Fábio G. Teixeira, Miguel M. Carvalho, Andreia Neves-Carvalho, Krishna M. Panchalingam, Leo A. Behie, Luísa Pinto, Nuno Sousa, António J. Salgado

Abstract

It was recently shown that the conditioned media (CM) of Human Umbilical Cord Perivascular Cells (HUCPVCs), a mesenchymal progenitor population residing within the Wharton Jelly of the umbilical cord, was able to modulate in vitro the survival and viability of different neuronal and glial cells populations. In the present work, we aimed to assess if the secretome of HUCPVCs is able to 1) induce the differentiation of human telencephalon neural precursor cells (htNPCs) in vitro, and 2) modulate neural/glial proliferation, differentiation and survival in the dentate gyrus (DG) of adult rat hippocampus.
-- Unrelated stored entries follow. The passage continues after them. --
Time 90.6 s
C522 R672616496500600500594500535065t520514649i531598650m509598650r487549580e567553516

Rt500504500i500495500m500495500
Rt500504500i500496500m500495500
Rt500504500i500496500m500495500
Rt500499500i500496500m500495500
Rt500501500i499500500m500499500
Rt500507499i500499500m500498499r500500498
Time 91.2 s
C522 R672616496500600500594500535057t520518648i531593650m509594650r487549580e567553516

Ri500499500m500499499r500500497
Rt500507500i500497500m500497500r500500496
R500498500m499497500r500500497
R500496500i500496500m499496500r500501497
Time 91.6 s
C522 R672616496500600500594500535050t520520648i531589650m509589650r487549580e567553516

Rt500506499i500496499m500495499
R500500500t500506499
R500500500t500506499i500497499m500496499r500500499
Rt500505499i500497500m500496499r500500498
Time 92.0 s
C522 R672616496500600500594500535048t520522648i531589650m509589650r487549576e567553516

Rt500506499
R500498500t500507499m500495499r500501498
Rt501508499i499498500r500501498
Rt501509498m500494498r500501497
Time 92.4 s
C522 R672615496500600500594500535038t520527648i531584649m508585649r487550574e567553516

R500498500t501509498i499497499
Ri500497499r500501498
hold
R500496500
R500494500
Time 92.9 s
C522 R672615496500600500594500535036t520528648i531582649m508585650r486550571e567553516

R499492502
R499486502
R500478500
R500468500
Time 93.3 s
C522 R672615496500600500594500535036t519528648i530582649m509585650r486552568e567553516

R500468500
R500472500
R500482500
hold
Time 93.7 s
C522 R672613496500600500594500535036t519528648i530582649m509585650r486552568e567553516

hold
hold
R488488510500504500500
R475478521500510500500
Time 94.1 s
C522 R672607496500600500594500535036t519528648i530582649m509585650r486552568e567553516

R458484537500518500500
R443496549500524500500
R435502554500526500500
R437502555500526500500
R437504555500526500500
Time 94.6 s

For this purpose, two separate experimental setups were performed: 1) htNPCs were incubated with HUCPVCs-CM for 5 days after which neuronal differentiation was assessed and, 2) HUCPVCs, or their respective CM, were injected into the DG of young adult rats and their effects assessed 7 days later. Results revealed that the secretome of HUCPVCs was able to increase neuronal cell differentiation in vitro; indeed, higher densities of immature (DCX(+) cells) and mature neurons (MAP-2(+) cells) were observed when htNPCs were incubated with the HUCPVCs-CM. Additionally, when HUCPVCs and their CM were injected in the DG, results revealed that both cells or CM were able to increase the endogenous proliferation (BrdU(+) cells) 7 days after injection. It was also possible to observe an increased number of newborn neurons (DCX(+) cells), upon injection of HUCPVCs or their respective CM. Finally western blot analysis revealed that after CM or HUCPVCs transplantation, there was an increase of fibroblast growth factor-2 (FGF-2) and, to a lesser extent, of nerve growth factor (NGF) in the DG tissue. Concluding, our results have shown that the transplantation of HUCPVCs or the administration of their secretome were able to potentiate neuronal survival and differentiation in vitro and in vivo.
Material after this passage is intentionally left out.